Lecture 17 (3/22) Some motivation and discussion followed by a quick (and superficial) review of some facts from number and group theory (without proofs): finding gcd and inverses mod N. Groups, including the special cases of (Z_N,0) wrt modular addition, (Z_N*,1) wrt modular multiplication. Gave the formula for φ(N)=|Z_N*|. If a finite group is of order q, then for every element x in the group x^q=1 (so exponent can be reduced mod q). In particular for any N, and any x in Z_N*, x^φ(N)=1 mod N (special case for a prime p: x^(p-1)=1 mod p). Defined cyclic groups. The following are cyclic: (a) (Z_N,+) for any N, (b) (Z_p*,×) for a prime p, (c) any group of prime order. There is an efficient algorithm that (on input 1^n) selects a random n-bit prime with a generator of Z_p*.
Reading: Appendix B (except the starred parts), 9.1.1-9.1.4, 9.3.1

Lecture 18 (3/24) Noted that the group (Z_p*,×) is isomorphic to the group (Z_p-1,+) via the following isomorphism: map x ∈ Z_p-1 to g^x ∈ Z_p*, where g is a a generator of Z_p*. Note that this isomorphism (in this direction) is efficiently computable. Discrete log assumption (DLA) and discussion. DLA believed to be true for Z_p*. Diffie Hellman key exchange, and discussion of required assumptions. This led to the definition of the computational DH assumption (CDH) and the decisional DH assumption (DDH). DDH implies CDH, which in turn implies DLA. The converse is not true in general (there are specific useful groups where DDH is false, but DLA is believed to hold), and even in specific useful groups where DDH is believed to hold, we don't have a proof that it is equivalent to DLA (thus, DLA is the best/weakest assumption of the three). Going back to DH key exchange protocol, DDH implies that the key agreed on is indistinguishable from a random element in the group. However, while DLA and CDH are believed to be true in Z_p*, DDH does not hold in this group, as we will see. Instead, DH key exchange is used in a related group (we will show next time), where DDH is believed to hold.
Reading: 9.3.1, 9.3.2, 11.3. You're encouraged to also read 11.1,11.2 (but this is not required).

Fourth review session (Sunday 3/27 5:00pm, Mudd 627): led by Asif and Swapnil.

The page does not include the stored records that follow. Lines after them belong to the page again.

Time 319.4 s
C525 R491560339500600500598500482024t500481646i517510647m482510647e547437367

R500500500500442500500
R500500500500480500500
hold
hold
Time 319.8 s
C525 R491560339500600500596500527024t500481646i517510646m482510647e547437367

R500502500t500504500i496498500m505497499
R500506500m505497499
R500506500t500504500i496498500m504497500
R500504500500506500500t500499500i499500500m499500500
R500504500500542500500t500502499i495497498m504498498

Lecture 19 (3/29) We defined QRp, the subgroup of quadratic residues mod p (this group is cyclic and generated by the g^2 where g is a generator of Zp*; it is of size (p-1)/2). We argued that for a prime p it's easy to tell whether an element of Zp* is in QRp or not (by raising it to (p-1)/2 and checking if we get 1), and that this can be used to break the DDH assumption in Zp*. A similar attack works for any composite order group, but this attack does not work in a prime order group (this is one of several advantages of working in prime order groups). If p is a safe prime (p=2q+1 where q is a prime) then QRp is of prime order q. For this group, DDH is believed to be true, and so we can apply the DH KE for this group to get indistinguishability (namely passive security). We mentioned that for an active attacker, the DH KE scheme we saw is not secure (eg, there is a devastating "man in the middle" attack). Still, today's KE protocols (e.g in SSL/TLS) use this DH KE idea, modified to allow an "authenticated channel" with the help of a Certificate Authority (CA), to prevent active attacks (we did not discuss any details about how, or what a CA is). We briefly mentioned some other comments about the discrete-log related assumptions: noted that the DLA implies OWF (it is one of the candidate OWF we have), and also noted that there are "bilinear groups" where DDH is easy (DDH assumption false), and this is used for applications (while DL is still considered hard / DLA assumed true). Started discussion of Public Key Encryption (PKE), with a quick historic overview (in one of the sections this was done in the beginning of lecture 20).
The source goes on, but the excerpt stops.